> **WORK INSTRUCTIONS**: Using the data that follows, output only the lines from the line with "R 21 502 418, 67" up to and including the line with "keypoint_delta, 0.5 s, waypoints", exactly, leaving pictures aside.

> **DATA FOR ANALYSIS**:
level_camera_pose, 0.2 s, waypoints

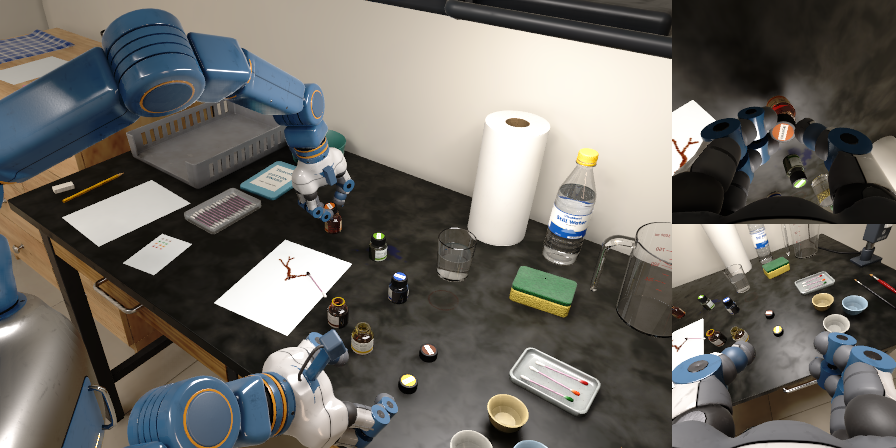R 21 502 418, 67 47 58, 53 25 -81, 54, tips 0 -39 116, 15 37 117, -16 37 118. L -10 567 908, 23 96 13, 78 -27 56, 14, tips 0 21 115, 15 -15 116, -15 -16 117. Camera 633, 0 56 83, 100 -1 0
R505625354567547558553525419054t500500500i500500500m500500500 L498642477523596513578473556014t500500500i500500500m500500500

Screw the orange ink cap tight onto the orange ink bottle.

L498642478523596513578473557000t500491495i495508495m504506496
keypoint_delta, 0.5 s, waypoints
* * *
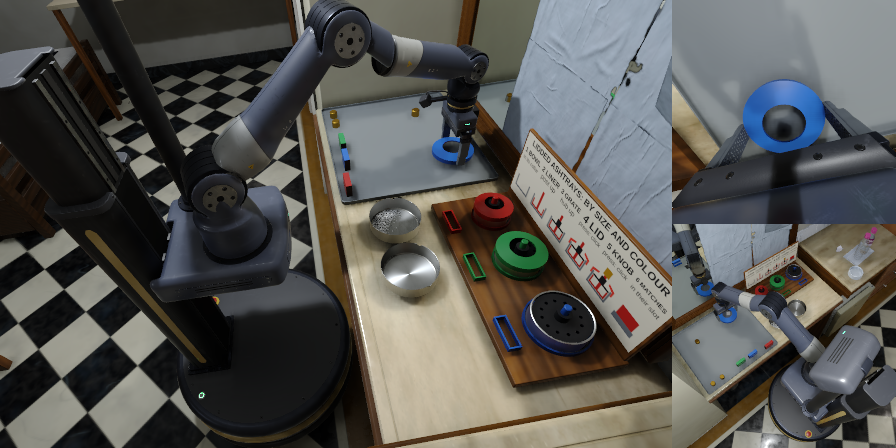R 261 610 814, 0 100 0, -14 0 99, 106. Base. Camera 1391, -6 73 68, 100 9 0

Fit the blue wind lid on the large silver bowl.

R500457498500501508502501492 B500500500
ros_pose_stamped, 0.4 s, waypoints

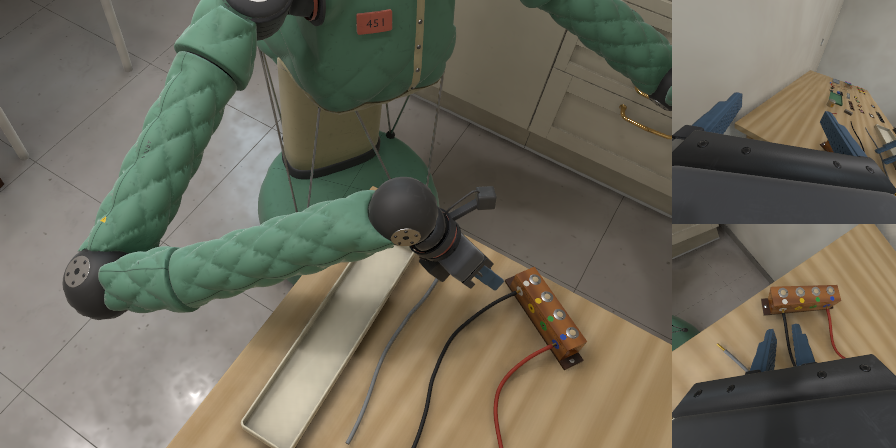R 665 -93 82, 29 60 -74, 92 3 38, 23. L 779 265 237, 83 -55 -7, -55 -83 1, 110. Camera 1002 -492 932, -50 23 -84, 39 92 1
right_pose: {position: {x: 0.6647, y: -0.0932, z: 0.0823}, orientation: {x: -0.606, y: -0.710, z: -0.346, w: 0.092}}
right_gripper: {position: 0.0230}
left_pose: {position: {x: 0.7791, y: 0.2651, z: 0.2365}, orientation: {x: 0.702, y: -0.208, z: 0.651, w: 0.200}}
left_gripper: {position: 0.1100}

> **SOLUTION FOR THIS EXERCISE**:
R 21 502 418, 67 47 58, 53 25 -81, 54, tips 0 -39 116, 15 37 117, -16 37 118. L -10 567 908, 23 96 13, 78 -27 56, 14, tips 0 21 115, 15 -15 116, -15 -16 117. Camera 633, 0 56 83, 100 -1 0
R505625354567547558553525419054t500500500i500500500m500500500 L498642477523596513578473556014t500500500i500500500m500500500

Screw the orange ink cap tight onto the orange ink bottle.

L498642478523596513578473557000t500491495i495508495m504506496
keypoint_delta, 0.5 s, waypoints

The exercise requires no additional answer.